As to upstream factors of PI3K/Akt signaling in cancer cells with EMT progression, transforming growth factor (TGF)-β was reported to act as an important inducer to stimulate the Akt-mediated EMT. TGF-β was reported to activate Akt directly or through upregulating hyaluronan synthase (HAS) expression, promoting CD44/EGFR expression and co-localization, and subsequently activating Akt in NSCLC cells [
14,
51]. The effect of API on TGF-β expression and its downstream signaling molecules will be further investigated in NSCLC cells. In addition to TGF-β, the present study showed that knockdown of CD26 also suppressed Akt activation in NSCLC cells, suggesting that CD26 suppression by API might contribute to API-mediated inhibition of the Akt-induced EMT in NSCLC cells. Recent studies indicated that expression of CD26 in T cell lines leads to increased stromal-cell-derived factor (SDF)-1-α-mediated invasion through inducing PI-3 K/Akt pathways. Moreover, CD45 was reported to be associated with CD26 to regulate CD26’s enhancement of invasion [
45]. Hence, the roles of SDF-1-α and CD45 in CD26-mediated invasive abilities of NSCLC and the effect of API on SDF-1-α and CD45 warrant further study in our future work.

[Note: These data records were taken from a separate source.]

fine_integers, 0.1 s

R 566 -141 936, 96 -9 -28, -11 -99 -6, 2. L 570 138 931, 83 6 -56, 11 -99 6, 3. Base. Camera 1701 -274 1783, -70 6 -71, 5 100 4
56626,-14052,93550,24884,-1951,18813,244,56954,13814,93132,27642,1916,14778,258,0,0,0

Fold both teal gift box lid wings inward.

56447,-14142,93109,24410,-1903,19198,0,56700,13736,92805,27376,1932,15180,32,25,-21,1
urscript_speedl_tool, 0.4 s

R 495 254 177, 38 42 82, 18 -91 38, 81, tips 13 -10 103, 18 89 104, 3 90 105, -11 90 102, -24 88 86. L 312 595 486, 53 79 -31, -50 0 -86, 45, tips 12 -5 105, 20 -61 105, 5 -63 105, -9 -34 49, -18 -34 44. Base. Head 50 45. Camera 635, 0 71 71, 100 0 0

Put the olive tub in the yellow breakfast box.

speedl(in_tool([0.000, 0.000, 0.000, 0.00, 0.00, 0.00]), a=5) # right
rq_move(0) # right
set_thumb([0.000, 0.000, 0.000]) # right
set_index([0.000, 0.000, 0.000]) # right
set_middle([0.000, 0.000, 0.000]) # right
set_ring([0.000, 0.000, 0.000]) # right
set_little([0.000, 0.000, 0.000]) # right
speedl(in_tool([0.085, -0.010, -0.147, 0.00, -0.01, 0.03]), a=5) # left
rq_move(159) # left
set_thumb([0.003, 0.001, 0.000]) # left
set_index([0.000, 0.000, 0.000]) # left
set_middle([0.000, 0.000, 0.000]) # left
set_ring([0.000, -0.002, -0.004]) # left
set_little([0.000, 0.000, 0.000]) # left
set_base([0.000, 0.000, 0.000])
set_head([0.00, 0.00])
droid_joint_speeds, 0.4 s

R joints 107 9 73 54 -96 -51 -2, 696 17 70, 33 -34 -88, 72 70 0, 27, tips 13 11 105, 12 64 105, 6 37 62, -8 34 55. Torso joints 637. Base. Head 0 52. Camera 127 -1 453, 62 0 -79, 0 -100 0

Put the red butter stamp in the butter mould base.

In contrast to Akt-regulated expressions of Snail family members, our results also showed that overexpressing Snail or Slug in NSCLC cells could induce activation of Akt and reverse the API-mediated inhibition of Akt, suggesting that Snail family members showed positive feedback regulation of Akt activation. Previous studies reported that Snail or Slug can regulate Akt activation to induce prostate cancer cell motility and drug resistance through transcriptional inhibition of several tumor suppressors which target Akt, including maspin [
52] and PTEN [
53,
54]. In greater detail, Snail was reported to cooperate with lysine-specific demethylase 1 (LSD1) to repress PTEN through removing histone H3 lysine 4 [
55]. Maspin and PTEN were shown to suppress survival of lung cancer cells through modulating the Akt pathway [
56,
57]. Actually, our present and previous studies showed that Snail or Slug overexpression in A549 cells decreased maspin or PTEN expression [
58], but the functional roles of maspin, PTEN, and LSD1 in Snail/Slug-regulated Akt activity and the effects of API on these regulators in NSCLC cells with different EGFR statuses should be further evaluated in the future.